Cuándo consultar al veterinario
Consulta con tu veterinario si:
- el perro no deja de lamerse,
- aparece cojera,
- hay heridas profundas,
- sangrado,
- inflamación fuerte,
- mal olor intenso,
- o la zona empeora rápidamente.
Preguntas frecuentes sobre perros que se lamen mucho las patas
¿Por qué mi perro se lame tanto las patas?
Puede deberse a irritación, humedad, sensibilidad en la piel, suciedad acumulada o molestias entre los dedos.
¿Puede ser por alergia?
Sí, algunos perros con piel sensible pueden lamerse más las patas en ciertas épocas del año o tras contacto con determinados irritantes.
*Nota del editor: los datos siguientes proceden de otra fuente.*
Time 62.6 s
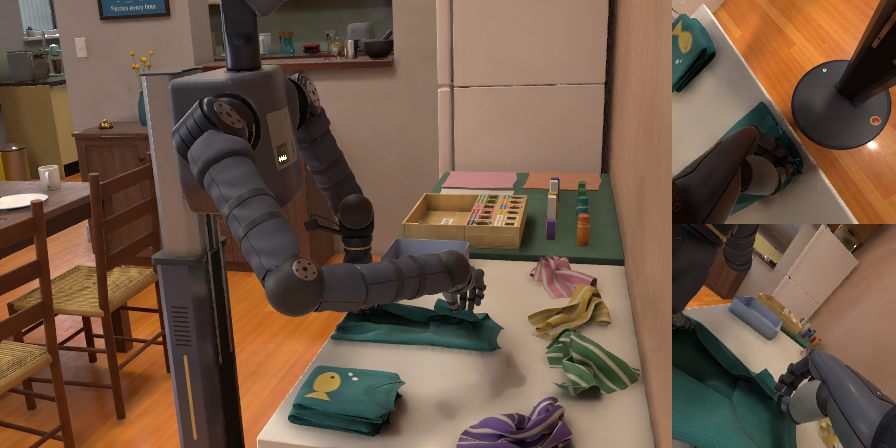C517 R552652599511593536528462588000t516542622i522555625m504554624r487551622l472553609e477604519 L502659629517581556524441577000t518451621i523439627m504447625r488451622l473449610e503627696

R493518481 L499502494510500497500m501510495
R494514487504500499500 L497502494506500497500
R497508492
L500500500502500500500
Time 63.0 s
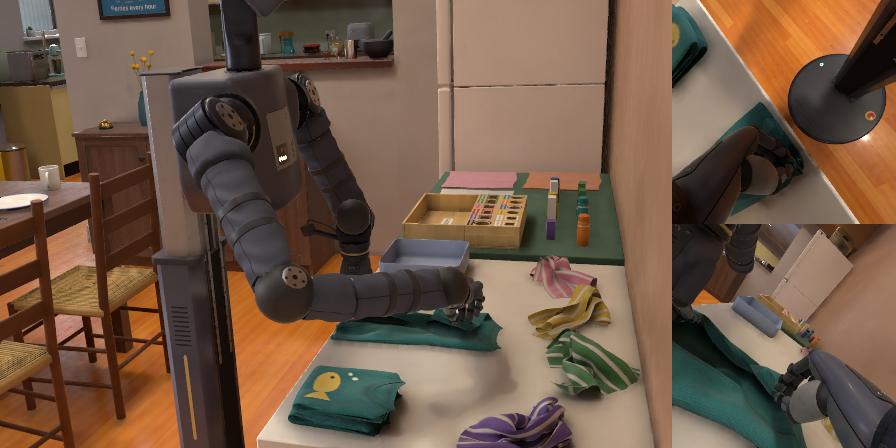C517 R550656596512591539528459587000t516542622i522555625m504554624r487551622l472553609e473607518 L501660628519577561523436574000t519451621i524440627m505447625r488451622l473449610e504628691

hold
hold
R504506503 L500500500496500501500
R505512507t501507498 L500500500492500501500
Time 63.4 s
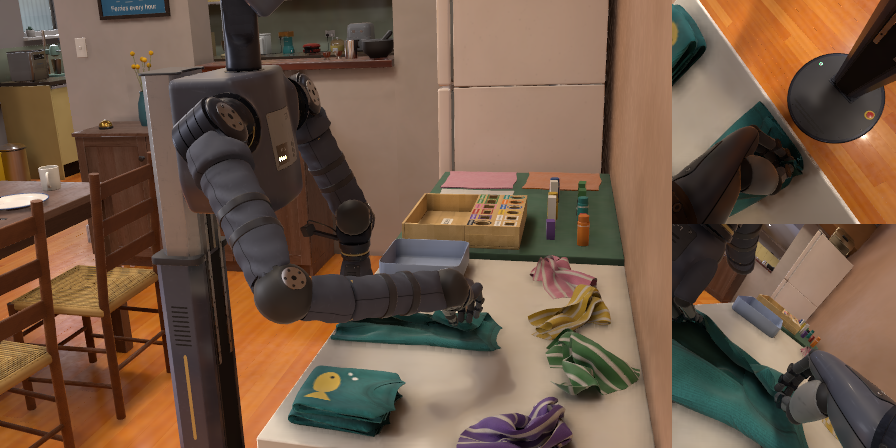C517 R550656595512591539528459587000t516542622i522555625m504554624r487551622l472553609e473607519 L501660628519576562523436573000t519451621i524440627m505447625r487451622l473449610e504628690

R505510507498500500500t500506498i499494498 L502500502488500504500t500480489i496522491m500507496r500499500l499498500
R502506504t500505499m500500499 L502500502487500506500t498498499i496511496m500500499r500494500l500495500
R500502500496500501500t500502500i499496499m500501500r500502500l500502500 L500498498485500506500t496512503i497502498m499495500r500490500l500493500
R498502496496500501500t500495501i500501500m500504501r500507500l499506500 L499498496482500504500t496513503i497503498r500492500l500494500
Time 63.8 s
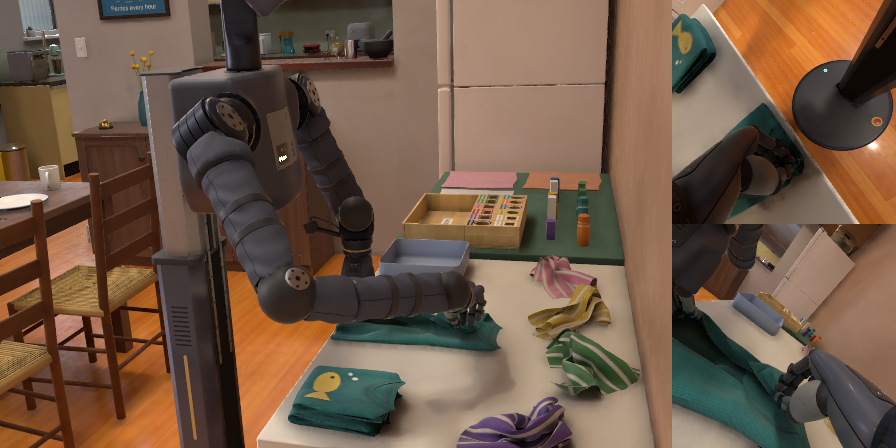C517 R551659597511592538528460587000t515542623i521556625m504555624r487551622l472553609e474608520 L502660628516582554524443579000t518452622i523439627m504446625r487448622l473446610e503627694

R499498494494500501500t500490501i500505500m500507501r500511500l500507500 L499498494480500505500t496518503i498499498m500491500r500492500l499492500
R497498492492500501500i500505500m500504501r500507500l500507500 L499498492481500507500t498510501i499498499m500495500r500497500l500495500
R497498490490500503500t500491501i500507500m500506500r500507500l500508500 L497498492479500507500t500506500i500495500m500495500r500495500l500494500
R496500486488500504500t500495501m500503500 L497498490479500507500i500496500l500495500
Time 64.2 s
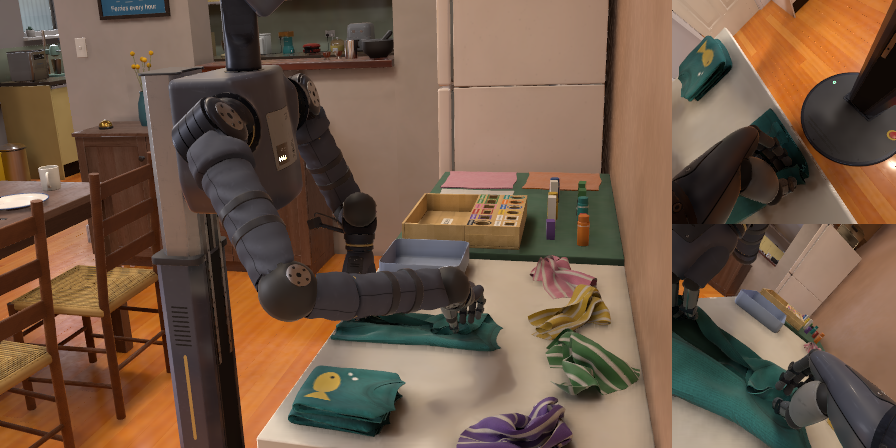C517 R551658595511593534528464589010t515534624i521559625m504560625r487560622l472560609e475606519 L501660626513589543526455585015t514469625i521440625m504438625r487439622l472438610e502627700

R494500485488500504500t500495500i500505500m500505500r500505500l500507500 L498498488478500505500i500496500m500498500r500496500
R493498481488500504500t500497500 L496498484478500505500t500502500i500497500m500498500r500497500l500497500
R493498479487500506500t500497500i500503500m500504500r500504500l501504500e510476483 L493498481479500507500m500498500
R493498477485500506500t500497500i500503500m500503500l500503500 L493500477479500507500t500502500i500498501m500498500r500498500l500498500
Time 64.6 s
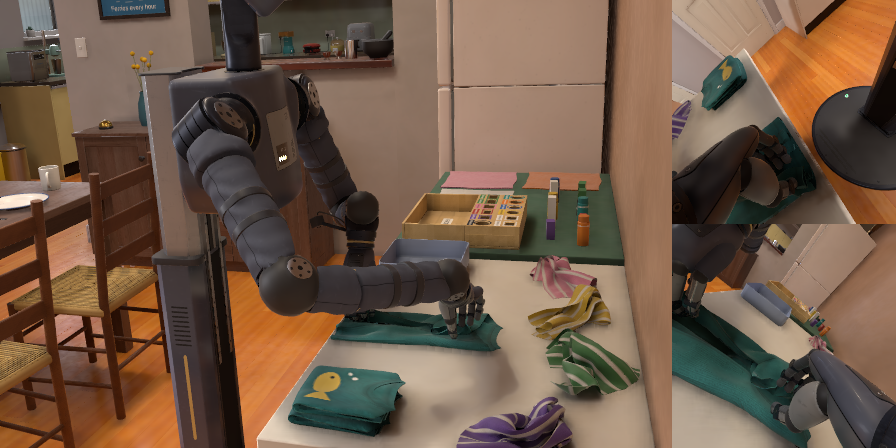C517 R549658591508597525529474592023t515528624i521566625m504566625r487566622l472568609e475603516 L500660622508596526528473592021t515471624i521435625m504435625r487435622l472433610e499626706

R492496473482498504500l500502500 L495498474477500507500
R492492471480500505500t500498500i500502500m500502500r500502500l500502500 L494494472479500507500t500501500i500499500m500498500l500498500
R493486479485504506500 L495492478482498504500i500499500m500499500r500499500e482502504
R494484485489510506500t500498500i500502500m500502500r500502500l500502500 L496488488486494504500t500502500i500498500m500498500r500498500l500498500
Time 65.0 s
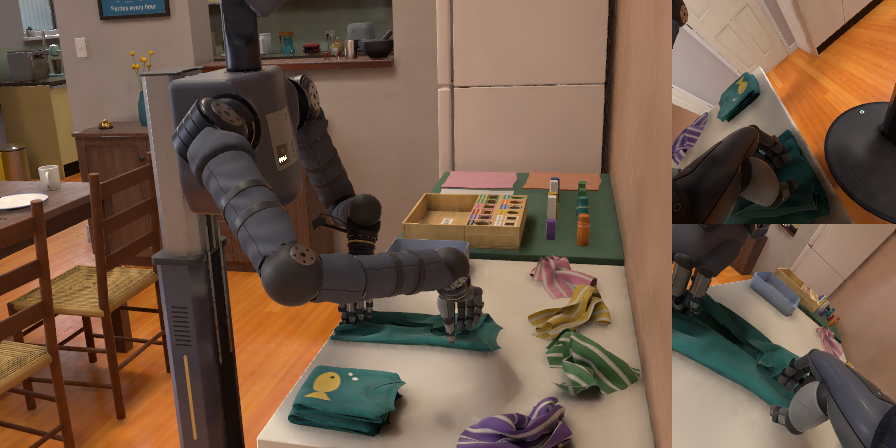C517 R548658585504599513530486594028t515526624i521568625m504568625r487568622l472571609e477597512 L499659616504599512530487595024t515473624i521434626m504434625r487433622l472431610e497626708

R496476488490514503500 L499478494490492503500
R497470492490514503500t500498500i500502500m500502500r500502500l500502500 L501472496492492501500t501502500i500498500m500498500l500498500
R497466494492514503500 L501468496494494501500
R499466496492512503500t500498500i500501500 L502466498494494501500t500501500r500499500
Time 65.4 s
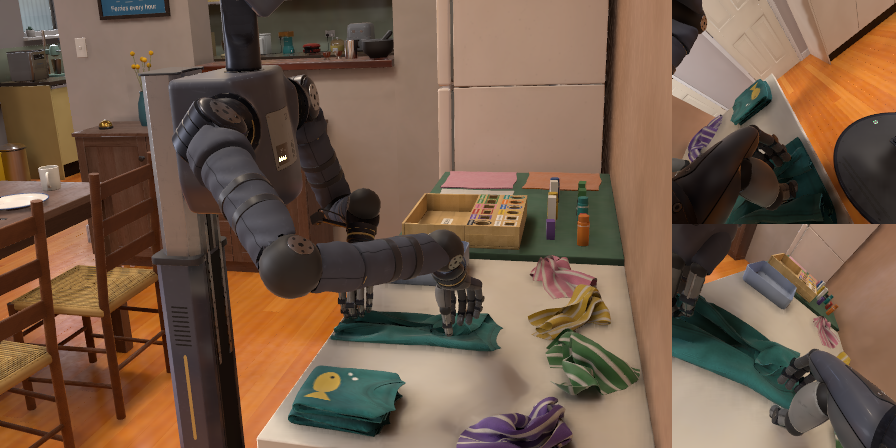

Te ayudamos a identificarlas en nuestra guía sobre alergias en perros.
¿El estrés puede hacer que un perro se lama las patas?
Sí. En algunos casos el lamido repetitivo también puede estar relacionado con ansiedad o comportamiento compulsivo.
¿Qué hago si las patas están rojas?
Conviene limpiar suavemente la zona, secarla bien y evitar que permanezca húmeda constantemente. Si el enrojecimiento persiste, puede tratarse de dermatitis o de picores que conviene vigilar.
¿Y si además huelen mal?
La humedad mantenida entre los dedos puede favorecer irritación y mal olor, por lo que mantener la zona limpia y seca es importante. El mal olor persistente puede estar relacionado con hongos como la malassezia.
¿Cada cuánto aplicar los productos?
Depende del caso y de la intensidad de la irritación, pero la constancia suele ser clave mientras duren las molestias.